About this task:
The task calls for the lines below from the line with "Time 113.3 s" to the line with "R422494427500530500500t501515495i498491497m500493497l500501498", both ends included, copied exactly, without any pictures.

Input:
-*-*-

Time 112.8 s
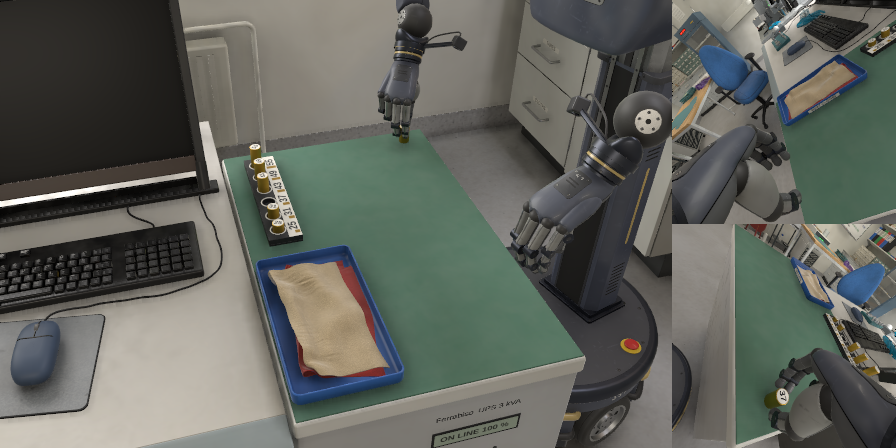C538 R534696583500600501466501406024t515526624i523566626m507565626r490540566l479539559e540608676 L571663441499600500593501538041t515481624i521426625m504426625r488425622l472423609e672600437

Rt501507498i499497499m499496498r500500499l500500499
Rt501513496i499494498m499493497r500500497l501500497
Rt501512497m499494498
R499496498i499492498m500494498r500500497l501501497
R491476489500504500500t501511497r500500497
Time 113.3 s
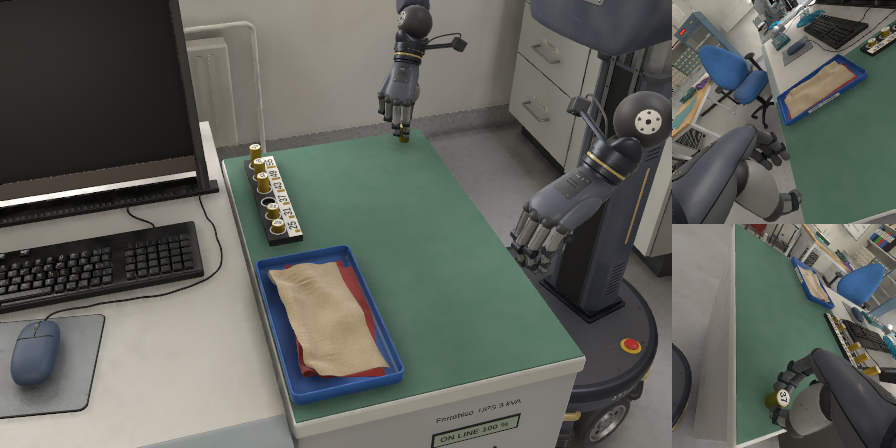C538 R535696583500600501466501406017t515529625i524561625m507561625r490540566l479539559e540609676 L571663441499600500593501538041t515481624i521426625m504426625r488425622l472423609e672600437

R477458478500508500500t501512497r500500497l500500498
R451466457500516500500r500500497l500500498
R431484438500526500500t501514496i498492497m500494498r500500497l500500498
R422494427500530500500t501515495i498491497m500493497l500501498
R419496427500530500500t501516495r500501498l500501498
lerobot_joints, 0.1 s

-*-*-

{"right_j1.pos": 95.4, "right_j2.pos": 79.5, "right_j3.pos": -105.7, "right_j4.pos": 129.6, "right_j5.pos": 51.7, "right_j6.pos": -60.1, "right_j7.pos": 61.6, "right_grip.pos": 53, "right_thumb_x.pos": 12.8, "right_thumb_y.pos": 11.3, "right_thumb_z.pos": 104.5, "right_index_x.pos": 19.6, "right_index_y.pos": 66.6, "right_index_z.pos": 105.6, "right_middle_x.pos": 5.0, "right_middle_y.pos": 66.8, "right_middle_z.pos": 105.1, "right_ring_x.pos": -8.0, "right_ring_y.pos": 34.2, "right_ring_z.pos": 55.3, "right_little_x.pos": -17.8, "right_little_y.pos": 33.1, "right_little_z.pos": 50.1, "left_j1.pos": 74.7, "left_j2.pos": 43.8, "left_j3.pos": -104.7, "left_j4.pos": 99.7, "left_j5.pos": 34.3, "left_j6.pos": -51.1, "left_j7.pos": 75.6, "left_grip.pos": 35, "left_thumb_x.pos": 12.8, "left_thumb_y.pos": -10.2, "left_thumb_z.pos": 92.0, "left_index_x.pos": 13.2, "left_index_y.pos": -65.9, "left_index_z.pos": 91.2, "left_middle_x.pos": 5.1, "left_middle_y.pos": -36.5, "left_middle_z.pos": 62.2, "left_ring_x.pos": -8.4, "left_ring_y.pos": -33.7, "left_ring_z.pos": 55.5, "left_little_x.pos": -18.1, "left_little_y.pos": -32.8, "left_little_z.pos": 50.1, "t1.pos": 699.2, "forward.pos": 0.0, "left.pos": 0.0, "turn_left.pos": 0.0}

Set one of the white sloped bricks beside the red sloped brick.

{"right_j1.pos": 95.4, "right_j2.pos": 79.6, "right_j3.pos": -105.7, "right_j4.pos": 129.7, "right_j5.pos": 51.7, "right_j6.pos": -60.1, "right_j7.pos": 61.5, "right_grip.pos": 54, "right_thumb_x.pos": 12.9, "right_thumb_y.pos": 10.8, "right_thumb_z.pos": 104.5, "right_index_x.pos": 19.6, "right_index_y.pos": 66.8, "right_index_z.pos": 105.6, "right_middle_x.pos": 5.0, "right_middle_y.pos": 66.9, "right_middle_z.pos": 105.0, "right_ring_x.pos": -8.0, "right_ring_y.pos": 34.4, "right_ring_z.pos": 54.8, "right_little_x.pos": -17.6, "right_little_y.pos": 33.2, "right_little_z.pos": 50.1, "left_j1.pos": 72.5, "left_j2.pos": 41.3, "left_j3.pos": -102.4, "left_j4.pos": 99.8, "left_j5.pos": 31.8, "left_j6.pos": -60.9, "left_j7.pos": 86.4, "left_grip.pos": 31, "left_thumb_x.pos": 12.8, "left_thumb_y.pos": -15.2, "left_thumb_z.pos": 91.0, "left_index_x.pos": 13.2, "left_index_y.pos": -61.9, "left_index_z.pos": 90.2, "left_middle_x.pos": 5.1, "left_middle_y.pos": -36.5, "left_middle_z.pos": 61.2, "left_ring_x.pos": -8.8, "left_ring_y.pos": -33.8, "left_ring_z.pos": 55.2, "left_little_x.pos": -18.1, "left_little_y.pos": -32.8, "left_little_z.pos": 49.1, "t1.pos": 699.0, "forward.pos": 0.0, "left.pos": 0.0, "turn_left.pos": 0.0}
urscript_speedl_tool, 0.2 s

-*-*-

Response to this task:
Time 113.3 s
C538 R535696583500600501466501406017t515529625i524561625m507561625r490540566l479539559e540609676 L571663441499600500593501538041t515481624i521426625m504426625r488425622l472423609e672600437

R477458478500508500500t501512497r500500497l500500498
R451466457500516500500r500500497l500500498
R431484438500526500500t501514496i498492497m500494498r500500497l500500498
R422494427500530500500t501515495i498491497m500493497l500501498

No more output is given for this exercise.